6.1.2013 Journal Prompt

Dance Hall, Juarez, Mexico, by Timothy Fadek. From Verve
Dance Hall, Juarez, Mexico, by Timothy Fadek. From Verve

June 1, 2013: They came to dance.

3 Replies to “6.1.2013 Journal Prompt”

  1. They come from Nogales and Sasabe. Every Saturday for months at a time. They come in beat up trucks and cars with the windows rolled down so you can hear their siren singing. They come on hot nights and they come for dancing.

    It had been so for their mothers before them and for their grandmothers before that. They’d heard stories running through all the years of their childhood, stories of the dancing and the men dressed in smart suits with their hair oiled and their skin smelling of cologne and sweat and grease; and the girls in their best skirts, their hair curled and lacquered and they carried fans the waving of which was a language to itself. That’s how it had been for the grandmothers. For the mothers there were no fans, but the movement of their hands and the crossing and uncrossing of their legs and the eyes turned this way or that, everything was a signal.

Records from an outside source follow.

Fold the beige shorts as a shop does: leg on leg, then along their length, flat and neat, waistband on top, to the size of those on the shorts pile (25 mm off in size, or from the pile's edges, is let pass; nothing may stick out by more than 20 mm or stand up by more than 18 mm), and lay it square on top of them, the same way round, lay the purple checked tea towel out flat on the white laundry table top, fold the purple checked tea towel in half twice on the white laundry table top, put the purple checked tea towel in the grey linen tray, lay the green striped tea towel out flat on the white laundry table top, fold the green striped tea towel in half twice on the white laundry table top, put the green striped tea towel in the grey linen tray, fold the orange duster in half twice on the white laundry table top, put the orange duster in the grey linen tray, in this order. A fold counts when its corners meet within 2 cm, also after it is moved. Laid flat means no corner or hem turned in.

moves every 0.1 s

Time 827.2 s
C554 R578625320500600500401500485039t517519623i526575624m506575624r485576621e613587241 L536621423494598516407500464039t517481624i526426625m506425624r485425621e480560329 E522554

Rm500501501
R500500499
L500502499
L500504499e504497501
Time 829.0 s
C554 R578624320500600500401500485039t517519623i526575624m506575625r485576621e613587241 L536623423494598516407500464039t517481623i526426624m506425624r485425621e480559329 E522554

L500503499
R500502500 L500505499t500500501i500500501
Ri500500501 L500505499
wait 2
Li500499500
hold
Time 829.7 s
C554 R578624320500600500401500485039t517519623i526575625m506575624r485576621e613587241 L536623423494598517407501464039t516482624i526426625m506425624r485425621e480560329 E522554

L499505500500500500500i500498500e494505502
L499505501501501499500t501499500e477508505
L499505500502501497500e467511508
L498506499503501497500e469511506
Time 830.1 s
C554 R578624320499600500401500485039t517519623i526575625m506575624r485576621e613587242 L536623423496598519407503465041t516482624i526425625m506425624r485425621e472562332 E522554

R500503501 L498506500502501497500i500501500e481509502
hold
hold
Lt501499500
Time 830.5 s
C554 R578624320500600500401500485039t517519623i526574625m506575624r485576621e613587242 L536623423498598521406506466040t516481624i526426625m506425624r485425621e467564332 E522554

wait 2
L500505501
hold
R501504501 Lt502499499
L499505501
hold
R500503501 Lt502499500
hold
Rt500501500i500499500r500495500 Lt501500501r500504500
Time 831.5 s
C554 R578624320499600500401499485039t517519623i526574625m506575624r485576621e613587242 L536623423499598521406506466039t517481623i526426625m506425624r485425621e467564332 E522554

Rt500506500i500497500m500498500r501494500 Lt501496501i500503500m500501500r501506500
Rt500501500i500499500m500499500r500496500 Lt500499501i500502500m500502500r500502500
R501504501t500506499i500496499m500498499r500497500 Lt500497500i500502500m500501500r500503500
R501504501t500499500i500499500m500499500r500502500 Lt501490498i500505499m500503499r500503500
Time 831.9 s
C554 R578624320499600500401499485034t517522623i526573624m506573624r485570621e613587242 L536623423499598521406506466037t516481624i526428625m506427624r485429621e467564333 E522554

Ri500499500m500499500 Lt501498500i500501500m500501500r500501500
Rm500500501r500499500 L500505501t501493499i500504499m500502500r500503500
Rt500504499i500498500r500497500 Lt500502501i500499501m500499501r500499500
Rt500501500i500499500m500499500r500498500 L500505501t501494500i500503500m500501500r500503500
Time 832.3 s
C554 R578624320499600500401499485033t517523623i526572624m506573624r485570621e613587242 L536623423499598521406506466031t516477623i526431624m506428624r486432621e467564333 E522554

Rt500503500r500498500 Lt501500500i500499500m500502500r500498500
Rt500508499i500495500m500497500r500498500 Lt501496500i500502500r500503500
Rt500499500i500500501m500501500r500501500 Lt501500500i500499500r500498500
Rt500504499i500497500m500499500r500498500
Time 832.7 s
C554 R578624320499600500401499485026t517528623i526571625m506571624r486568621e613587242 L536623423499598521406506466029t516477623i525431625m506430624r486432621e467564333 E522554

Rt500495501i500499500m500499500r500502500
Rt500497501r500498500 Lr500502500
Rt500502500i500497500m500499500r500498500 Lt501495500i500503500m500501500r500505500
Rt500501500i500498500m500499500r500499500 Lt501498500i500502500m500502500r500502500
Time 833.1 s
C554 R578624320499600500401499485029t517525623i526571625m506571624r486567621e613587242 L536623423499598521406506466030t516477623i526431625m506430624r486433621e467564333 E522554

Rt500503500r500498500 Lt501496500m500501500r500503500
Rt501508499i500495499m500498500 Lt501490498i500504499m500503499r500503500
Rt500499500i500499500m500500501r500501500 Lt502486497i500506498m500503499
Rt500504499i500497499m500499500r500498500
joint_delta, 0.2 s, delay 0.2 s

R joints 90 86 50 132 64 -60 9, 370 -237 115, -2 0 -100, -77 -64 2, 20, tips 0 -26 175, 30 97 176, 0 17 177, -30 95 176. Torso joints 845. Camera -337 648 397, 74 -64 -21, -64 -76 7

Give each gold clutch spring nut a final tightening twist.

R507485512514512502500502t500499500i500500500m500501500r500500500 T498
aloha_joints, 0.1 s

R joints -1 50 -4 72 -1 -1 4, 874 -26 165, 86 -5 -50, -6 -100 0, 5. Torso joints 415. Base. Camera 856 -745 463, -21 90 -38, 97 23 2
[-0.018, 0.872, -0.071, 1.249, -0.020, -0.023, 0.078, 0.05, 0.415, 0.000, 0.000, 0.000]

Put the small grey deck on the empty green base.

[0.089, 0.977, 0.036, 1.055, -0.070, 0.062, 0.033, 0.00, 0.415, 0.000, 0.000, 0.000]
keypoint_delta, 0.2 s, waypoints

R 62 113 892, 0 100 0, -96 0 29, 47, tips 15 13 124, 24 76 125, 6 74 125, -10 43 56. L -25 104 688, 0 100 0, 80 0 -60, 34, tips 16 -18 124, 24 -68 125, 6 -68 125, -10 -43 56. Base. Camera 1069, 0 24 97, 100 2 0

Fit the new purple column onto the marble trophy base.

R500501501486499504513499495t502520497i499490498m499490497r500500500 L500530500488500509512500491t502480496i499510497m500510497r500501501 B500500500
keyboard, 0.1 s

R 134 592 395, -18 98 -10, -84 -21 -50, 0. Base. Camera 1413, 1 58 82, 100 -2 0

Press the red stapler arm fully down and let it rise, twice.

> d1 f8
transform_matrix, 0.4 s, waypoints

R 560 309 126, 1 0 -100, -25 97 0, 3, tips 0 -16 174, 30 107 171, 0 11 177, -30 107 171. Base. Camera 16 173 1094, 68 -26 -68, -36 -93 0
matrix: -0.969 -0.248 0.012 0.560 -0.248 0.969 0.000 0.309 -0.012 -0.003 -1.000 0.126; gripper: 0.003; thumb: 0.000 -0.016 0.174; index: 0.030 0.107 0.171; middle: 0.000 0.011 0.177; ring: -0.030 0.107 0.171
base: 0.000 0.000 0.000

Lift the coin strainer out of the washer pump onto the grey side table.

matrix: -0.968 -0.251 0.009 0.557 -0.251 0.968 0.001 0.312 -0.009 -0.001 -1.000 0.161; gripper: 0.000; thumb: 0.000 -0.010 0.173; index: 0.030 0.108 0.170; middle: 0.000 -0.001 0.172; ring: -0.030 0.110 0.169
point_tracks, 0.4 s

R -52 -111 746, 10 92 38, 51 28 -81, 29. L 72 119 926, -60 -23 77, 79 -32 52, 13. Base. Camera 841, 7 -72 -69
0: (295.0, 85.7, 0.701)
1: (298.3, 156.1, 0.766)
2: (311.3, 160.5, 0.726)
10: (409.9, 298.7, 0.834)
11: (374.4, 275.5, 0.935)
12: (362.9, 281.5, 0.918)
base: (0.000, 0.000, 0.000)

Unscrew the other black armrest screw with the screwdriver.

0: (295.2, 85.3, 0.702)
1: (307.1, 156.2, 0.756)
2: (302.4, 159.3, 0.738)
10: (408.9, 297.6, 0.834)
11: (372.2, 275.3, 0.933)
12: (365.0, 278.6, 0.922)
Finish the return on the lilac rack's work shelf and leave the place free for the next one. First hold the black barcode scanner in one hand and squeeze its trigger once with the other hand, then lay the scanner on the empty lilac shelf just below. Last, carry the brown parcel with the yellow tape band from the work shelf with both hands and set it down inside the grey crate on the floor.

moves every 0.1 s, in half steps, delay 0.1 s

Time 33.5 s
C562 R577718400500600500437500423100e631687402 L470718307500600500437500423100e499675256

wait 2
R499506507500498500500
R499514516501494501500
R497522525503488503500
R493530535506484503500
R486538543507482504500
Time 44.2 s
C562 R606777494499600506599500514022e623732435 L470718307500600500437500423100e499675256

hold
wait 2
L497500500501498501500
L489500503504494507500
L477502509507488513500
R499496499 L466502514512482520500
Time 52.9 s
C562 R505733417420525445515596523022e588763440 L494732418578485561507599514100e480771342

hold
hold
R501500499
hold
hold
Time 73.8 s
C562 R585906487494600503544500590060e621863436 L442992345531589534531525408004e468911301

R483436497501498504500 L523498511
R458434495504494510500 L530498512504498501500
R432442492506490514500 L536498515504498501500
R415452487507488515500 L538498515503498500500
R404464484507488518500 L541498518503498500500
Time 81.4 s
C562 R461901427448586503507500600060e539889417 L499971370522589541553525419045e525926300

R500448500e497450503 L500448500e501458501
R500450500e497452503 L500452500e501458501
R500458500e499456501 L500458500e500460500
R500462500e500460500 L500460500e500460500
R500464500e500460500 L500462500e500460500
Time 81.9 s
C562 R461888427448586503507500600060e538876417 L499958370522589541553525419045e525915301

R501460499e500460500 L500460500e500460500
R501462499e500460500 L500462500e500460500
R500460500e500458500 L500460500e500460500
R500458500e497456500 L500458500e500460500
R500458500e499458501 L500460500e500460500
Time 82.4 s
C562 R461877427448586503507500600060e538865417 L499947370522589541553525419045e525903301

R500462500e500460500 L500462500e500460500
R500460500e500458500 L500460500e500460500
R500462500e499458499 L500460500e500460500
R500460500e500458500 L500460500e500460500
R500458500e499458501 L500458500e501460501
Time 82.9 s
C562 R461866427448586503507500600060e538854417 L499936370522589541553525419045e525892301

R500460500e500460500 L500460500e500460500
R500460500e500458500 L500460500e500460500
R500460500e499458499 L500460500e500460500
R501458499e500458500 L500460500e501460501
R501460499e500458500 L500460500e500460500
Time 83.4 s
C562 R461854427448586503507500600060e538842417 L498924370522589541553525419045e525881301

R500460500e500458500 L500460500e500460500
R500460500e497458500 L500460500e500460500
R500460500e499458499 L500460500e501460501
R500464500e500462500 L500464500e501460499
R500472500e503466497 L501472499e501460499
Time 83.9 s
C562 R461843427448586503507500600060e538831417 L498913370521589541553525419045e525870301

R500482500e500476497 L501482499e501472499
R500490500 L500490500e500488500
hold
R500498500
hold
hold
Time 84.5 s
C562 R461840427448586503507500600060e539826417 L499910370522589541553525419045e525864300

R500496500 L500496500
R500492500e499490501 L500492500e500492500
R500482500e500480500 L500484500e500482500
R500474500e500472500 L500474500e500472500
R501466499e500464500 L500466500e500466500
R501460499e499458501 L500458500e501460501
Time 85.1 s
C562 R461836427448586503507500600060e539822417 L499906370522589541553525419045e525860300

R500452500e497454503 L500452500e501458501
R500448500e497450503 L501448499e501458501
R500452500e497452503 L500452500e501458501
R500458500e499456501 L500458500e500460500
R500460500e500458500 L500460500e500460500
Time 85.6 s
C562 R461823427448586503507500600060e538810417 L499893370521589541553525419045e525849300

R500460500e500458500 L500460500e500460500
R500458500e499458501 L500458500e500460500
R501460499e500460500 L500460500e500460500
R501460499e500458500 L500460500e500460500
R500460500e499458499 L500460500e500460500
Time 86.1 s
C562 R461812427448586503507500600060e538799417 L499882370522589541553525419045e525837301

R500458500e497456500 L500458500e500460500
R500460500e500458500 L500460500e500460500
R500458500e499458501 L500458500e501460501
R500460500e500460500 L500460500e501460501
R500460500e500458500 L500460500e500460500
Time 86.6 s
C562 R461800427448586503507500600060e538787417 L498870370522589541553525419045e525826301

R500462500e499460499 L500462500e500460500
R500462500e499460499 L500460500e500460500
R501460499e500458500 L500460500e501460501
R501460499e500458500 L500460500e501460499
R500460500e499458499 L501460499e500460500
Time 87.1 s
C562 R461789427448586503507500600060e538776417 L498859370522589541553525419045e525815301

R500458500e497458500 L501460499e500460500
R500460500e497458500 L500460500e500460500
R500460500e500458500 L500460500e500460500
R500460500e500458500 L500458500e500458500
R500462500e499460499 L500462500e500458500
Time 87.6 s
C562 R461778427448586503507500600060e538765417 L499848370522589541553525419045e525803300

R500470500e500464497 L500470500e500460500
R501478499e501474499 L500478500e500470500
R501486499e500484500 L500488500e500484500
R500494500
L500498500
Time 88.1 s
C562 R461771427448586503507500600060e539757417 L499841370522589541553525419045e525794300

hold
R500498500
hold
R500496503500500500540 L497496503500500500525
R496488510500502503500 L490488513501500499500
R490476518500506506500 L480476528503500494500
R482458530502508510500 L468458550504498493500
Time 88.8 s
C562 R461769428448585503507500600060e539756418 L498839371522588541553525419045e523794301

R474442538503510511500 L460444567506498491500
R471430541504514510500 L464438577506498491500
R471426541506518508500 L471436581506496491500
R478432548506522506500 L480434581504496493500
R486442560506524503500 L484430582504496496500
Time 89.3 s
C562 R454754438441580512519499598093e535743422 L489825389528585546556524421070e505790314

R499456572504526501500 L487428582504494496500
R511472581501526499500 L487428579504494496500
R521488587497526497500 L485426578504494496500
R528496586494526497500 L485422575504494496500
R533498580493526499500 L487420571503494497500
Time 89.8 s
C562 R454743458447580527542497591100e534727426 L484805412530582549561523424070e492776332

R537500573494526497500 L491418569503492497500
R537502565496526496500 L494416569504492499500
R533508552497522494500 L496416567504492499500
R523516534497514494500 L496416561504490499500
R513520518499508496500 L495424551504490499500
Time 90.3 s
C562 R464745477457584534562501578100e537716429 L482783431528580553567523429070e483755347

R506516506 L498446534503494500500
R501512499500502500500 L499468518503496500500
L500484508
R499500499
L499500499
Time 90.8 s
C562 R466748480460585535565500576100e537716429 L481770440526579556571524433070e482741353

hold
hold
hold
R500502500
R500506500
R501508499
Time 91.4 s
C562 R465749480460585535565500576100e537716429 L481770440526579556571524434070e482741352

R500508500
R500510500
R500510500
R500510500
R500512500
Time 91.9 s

    But it wasn’t just dancing. See the whooping cranes in the salt marshes and how they move to impress each other and on such dances are marriages made and families begun. So it is at the hall at Naco.

    The men drink more these days and the girls wear no dresses but come in their jeans and t-shirts and some do not wear underwear. Men stand around in groups and they talk of what it would be like to wake with Marcia’s breasts as pillows or Carla’s. And they lick their fingers and make rude gestures to one another. And when there is dancing, the floor shakes and the air hums and the smell in the hall is sour and sweet at the same time. It is what is.

    The music is so loud these days that it hurts the ears and there is no room inside the hall for conversation and so they venture outside where it is dark and their ears still ring and the night is studded with stars above and the firefly bulbs of cigarette ends below.

    Sometimes the girls take the men to their cars; sometimes they don’t. It’s all part of the ritual. And if he kisses her right and is gentle and not rough, then there is a different kind of dancing and the car sways to no music and the breathless air is filled with sighs and grunts and moaning. The girl carries foil packets of protection in the glove-box of the car and they call them gloves and they do not tell their grandmothers what they do.

    Theresa goes for the dancing, too, and when the men do not choose her she dances with Pennia, and they dance so close that they touch, and the men clap and whistle and stamp their feet. And afterwards, when they are outside and their words can be heard, Theresa says men are such fools and she kisses Pennia then and Pennia lets herself be kissed and the men do not know what they are missing.

    They come for the dancing, as they have always come; but the music is different and the dances are different too, and the mothers and grandmothers shake their heads and wonder what the world has come to, and they look back and wish for what has been lost, and they tell their stories over and over but they are just stories now.